Before you start making clothing photography for your webshop, there are a few things that you will need to consider if you want a professional result. In this blog, we put you on the road with six basic but important tips for good fashion photography, after processing, ready for use in e-commerce! The list can, of course, be extended far beyond these six basic tips but our goal is to avoid the most common pitfalls, rather than creating guidelines for professional photographers. So let’s get going.
TIP 1: Ensure Proper Preparation of Your Garment
Before you start shooting photos, good preparation of your garment is important. This preparation requires only a small effort but creates a world of difference in the end result. Both photography and post-processing will be a lot smoother, saving you time and money.
Simply removing the garment from the rack, laying it down and start shooting is insufficient. After all, you want to convince customers to buy your products so pay attention to both the inside, the outside and the shape of your garment before you start shooting.
Obvious, but in many cases forgotten, is the removal of all stickers, price labels and other things that influence your final result. You can of course also remove everything during post-processing by the photo retouching services, but why this extra effort if you can avoid this with good preparation of your garment.
The goal is to present everything naturally, beautifully, cleanly and above all attractive. Your preparation will help you with this. Smooth unnatural folds and shapes, and provide some symmetry when dressing your model or mannequin. The more natural the garment is applied, the more beautiful the result and the less post-processing is needed.
Tools such as needles, pins and pegs can help you with this. The clothing will be restyled to give the correct shapes before photography starts. And don’t panic, these tools are easy to retouch, and the end result will always look much nicer than a sloppily dressed mannequin.

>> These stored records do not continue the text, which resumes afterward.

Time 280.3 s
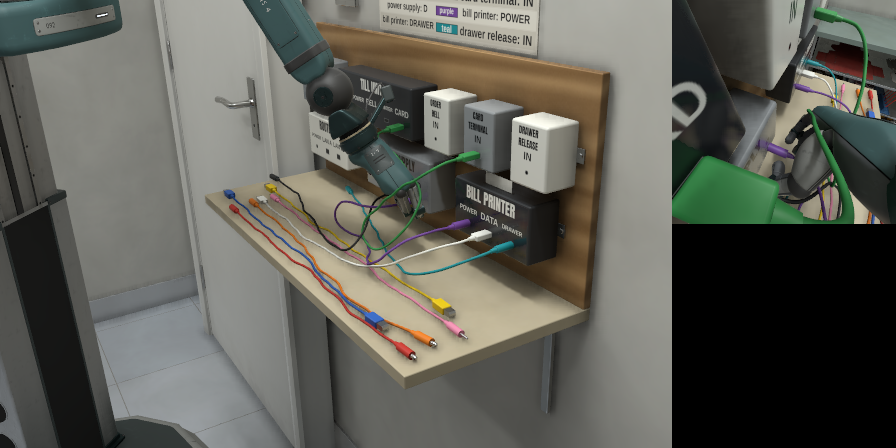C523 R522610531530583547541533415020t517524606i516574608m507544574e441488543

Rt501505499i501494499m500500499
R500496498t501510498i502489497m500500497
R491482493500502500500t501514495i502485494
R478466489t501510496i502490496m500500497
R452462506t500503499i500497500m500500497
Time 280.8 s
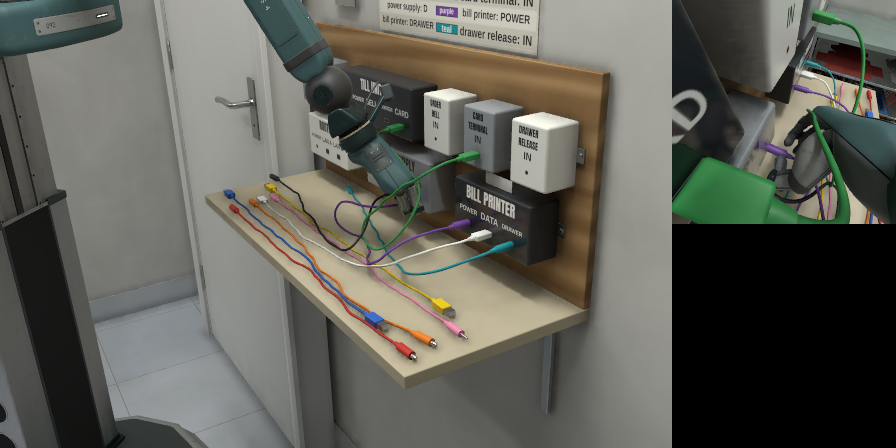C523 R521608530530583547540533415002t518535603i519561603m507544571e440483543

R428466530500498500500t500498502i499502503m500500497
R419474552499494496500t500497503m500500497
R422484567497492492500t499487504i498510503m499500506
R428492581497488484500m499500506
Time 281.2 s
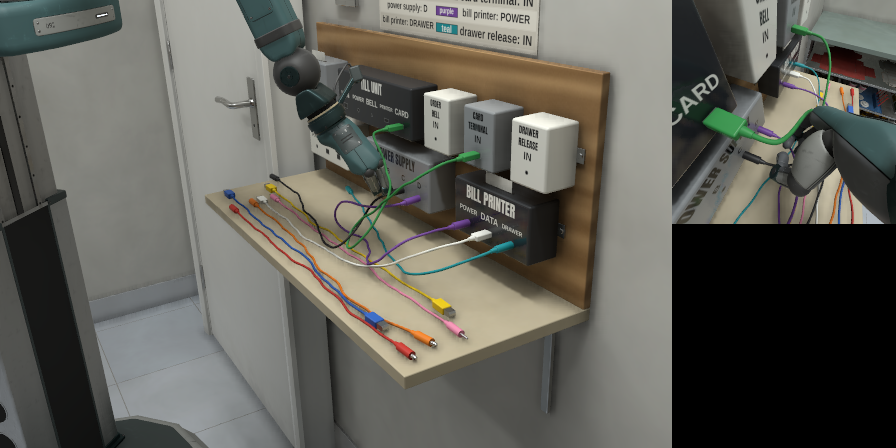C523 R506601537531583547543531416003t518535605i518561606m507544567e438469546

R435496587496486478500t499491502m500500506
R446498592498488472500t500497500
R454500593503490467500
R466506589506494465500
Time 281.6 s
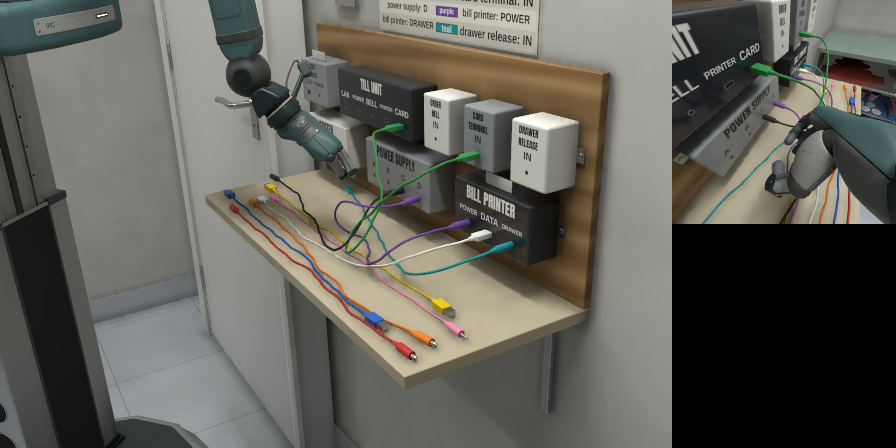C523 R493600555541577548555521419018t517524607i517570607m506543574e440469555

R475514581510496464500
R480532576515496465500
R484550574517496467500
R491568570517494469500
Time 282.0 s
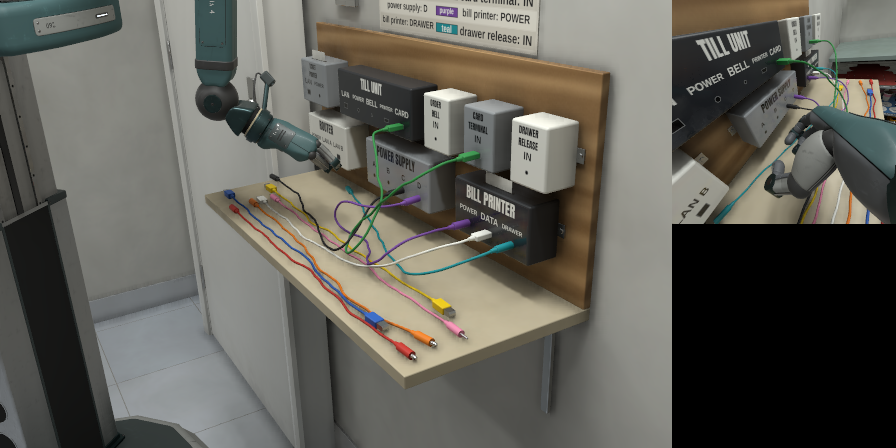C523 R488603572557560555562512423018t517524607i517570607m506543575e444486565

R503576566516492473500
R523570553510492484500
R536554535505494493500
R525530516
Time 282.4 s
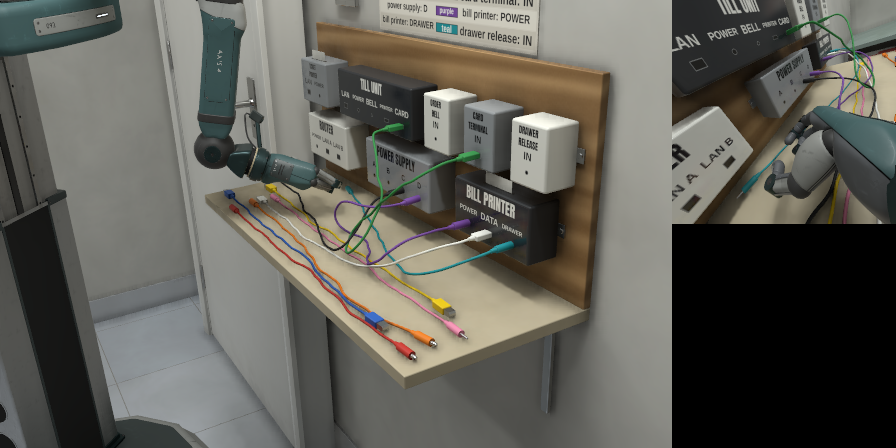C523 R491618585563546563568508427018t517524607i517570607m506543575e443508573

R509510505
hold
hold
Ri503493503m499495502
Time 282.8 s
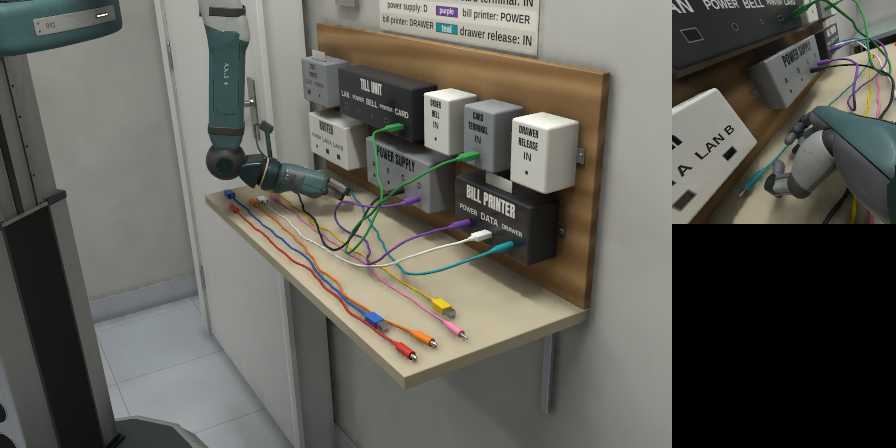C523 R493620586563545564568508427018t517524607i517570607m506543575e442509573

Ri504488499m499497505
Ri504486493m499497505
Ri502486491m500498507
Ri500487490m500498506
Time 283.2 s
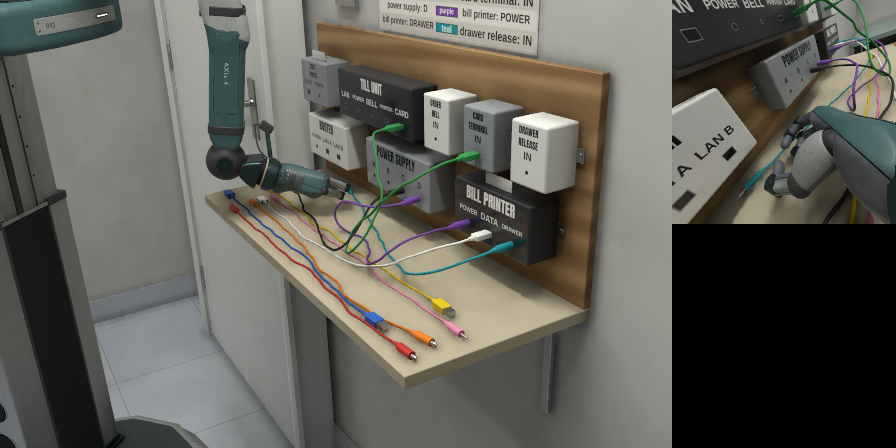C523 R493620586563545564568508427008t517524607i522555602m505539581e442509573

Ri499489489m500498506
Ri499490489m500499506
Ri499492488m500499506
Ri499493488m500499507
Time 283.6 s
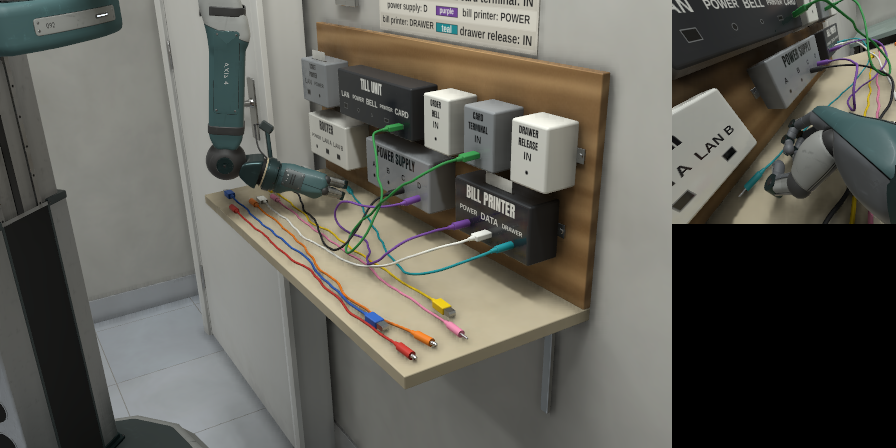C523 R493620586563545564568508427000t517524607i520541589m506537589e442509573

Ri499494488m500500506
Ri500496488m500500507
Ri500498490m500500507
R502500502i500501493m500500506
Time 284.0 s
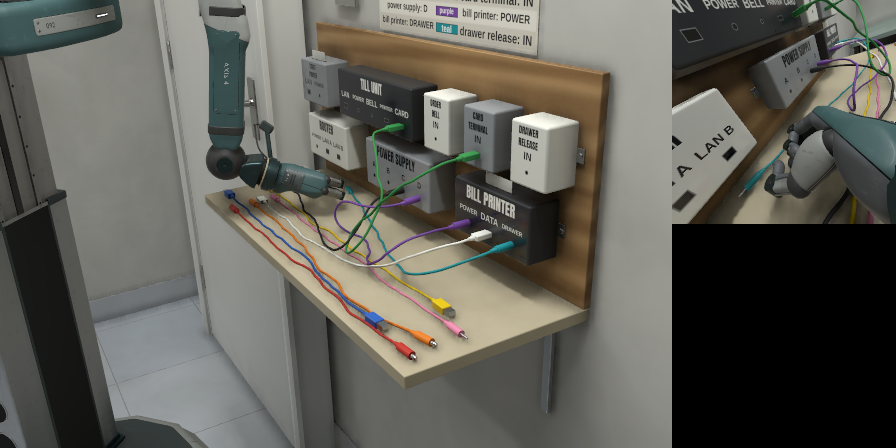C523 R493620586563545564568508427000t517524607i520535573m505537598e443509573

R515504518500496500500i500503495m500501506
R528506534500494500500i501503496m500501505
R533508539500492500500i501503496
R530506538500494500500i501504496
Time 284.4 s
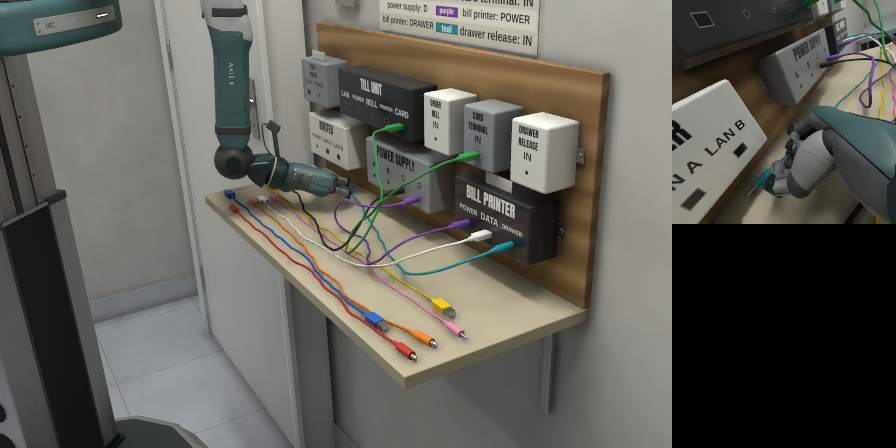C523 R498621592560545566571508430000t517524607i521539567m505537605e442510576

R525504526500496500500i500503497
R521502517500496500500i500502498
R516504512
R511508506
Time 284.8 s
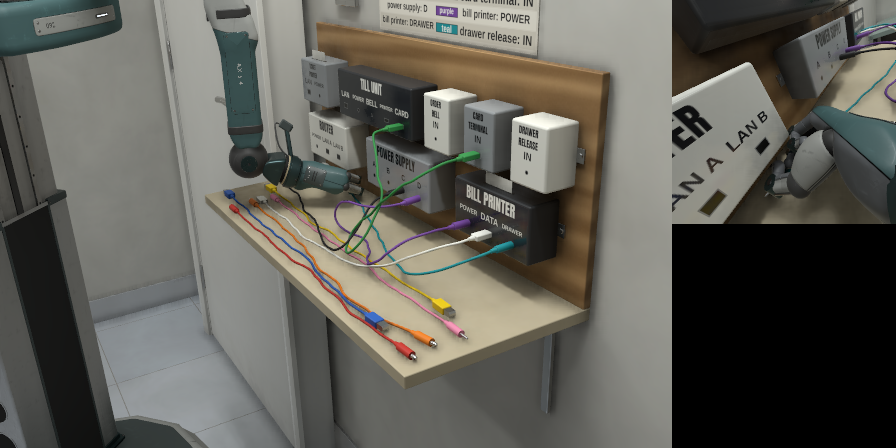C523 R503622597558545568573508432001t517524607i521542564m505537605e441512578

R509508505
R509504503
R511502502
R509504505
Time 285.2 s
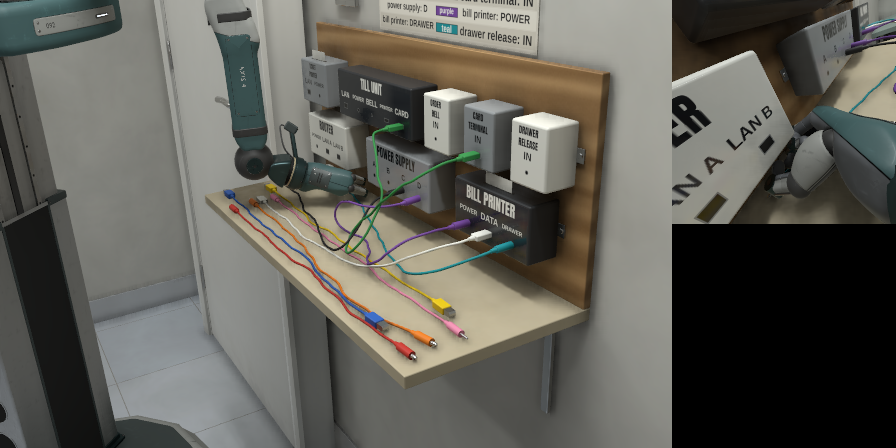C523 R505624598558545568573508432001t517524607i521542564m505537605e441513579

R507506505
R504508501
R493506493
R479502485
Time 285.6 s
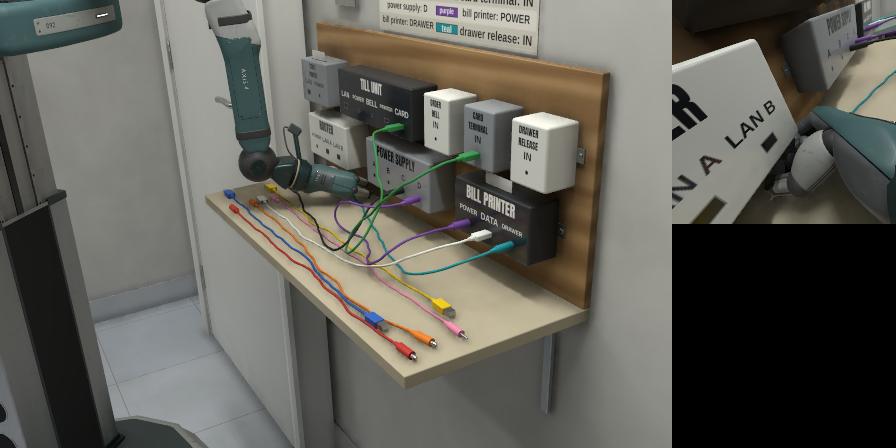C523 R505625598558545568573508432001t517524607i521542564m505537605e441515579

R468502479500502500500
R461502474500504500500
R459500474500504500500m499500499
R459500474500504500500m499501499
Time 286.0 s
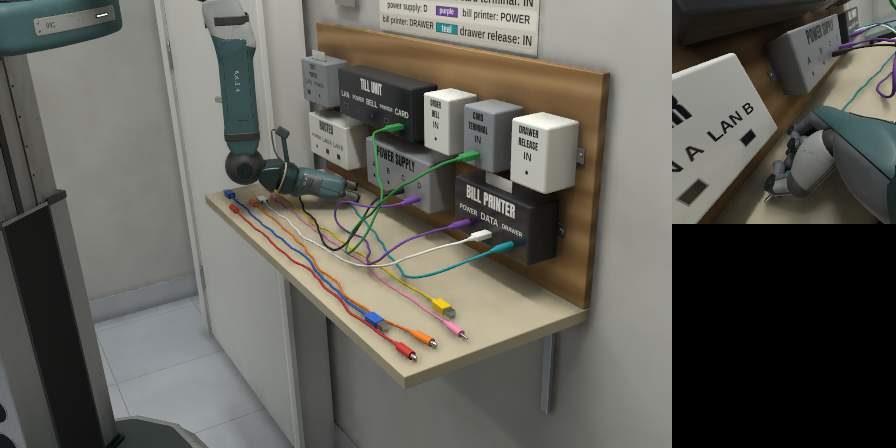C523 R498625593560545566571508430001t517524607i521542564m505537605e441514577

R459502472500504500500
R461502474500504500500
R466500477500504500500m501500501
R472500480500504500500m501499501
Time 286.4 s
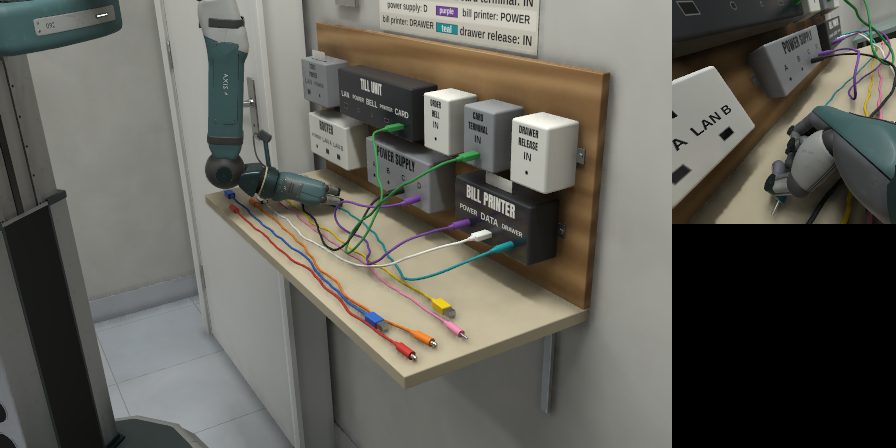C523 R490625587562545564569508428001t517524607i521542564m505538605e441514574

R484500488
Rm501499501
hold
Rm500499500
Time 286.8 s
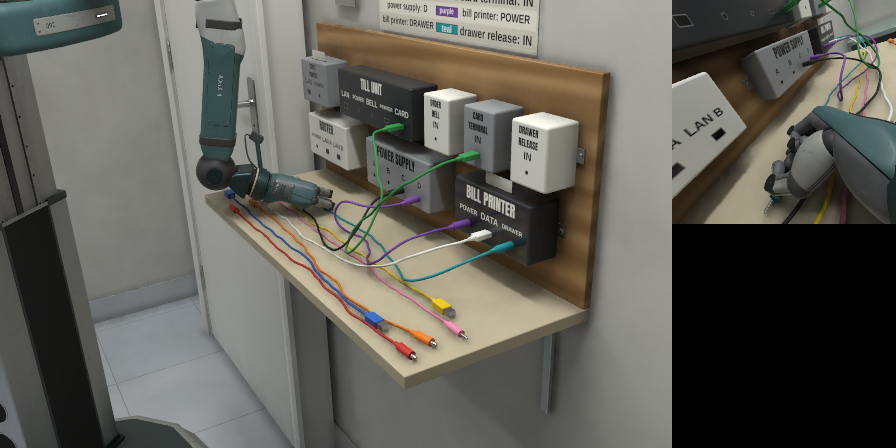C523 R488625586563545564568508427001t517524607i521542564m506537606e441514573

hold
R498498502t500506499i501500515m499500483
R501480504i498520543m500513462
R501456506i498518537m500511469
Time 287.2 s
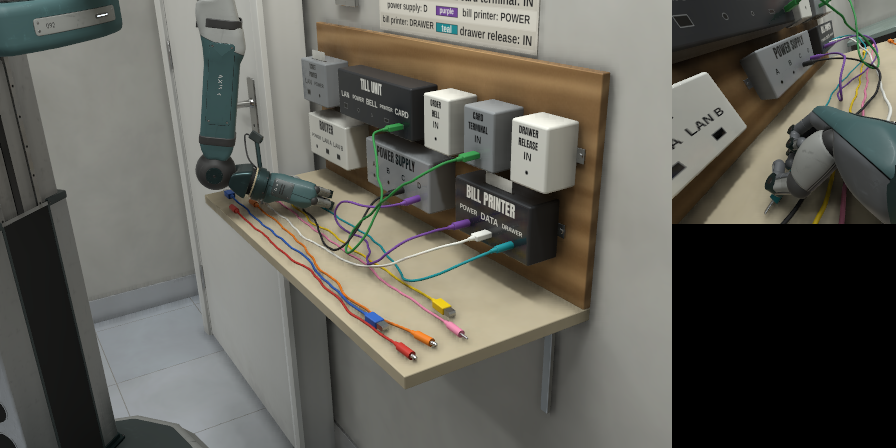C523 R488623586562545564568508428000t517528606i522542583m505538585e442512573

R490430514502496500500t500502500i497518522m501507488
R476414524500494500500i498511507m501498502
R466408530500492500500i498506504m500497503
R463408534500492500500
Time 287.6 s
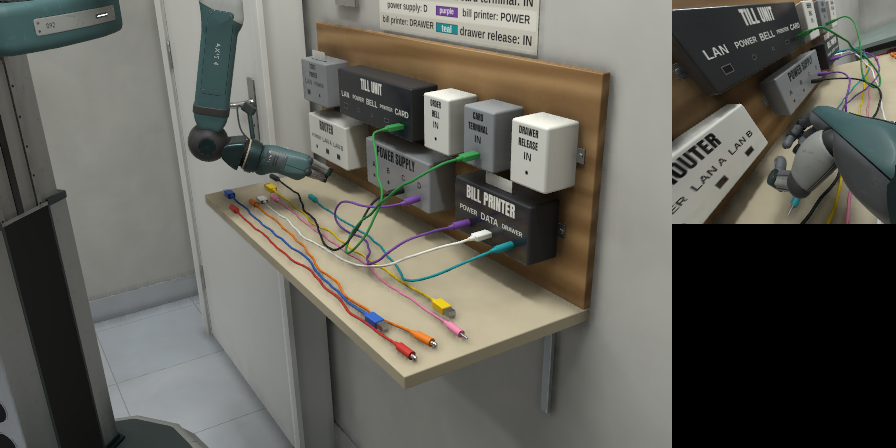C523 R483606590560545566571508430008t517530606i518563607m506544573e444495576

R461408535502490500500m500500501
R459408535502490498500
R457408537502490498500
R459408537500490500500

TIP 2: Use a Mannequin or a Model for Clothing Photography
Do you use a model or a mannequin to make your product photos? The difference between the two is mainly in the budget. Professional models are more expensive, and you only have a limited amount of time to take all your photos as the meter is running. If you use a static mannequin, you obviously avoid this problem. On top of that, you have more time to practice and to make certain photos again and again, in order to improve your skills as a photographer.
After taking the photos, you can work with Photoshop and apply “invisible mannequin” (also called “ghost mannequin”) photo editing techniques. The result, a realistic 3D shape for your clothing photos where the mannequin is completely removed.
In ideal circumstances, you take care of both. Photos of the clothing worn by a model and photos of the garment applied to a static mannequin and edited with invisible mannequin techniques. Together, these images provide the most extensive experience for your customers. The concept of “Less is more” when offering clothes through beautiful photos is certainly not applicable in the world of e-commerce. Who doesn’t want to drive customer conversion rate through the roof?
TIP 3: Provide Sufficient Light and a Correct Camera Perspective
If you use a mannequin, a model or both, your photos must ensure that you sell clothing. Two important basic aspects for taking a good photo are sufficient light and a correct camera perspective.
TIP 3.1: Ensure good lighting
Proper lighting of the garment is, of course, essential for product photography and certainly not less for dress photography. A professional photographer therefore also uses many tools to achieve a perfect setup.
Obviously, not everyone is a professional photographer and a full-featured setup is a serious investment for an amateur photographer.
Not to worry, even with a more limited setup you will come a long way. And, as you shoot more and more images, you can always improve your setup step by step. For non-professionals, you start with natural light and as you get better, you scale and start investing in all kind of tools, such as an external lighting kit and other cool stuff to step up your game.
Below you can see the effect of different lighting with your camera in automatic mode. Left, without external lighting equipment and right with external lighting equipment. It quickly becomes clear that taking pictures without external lighting really puts your camera settings to the test.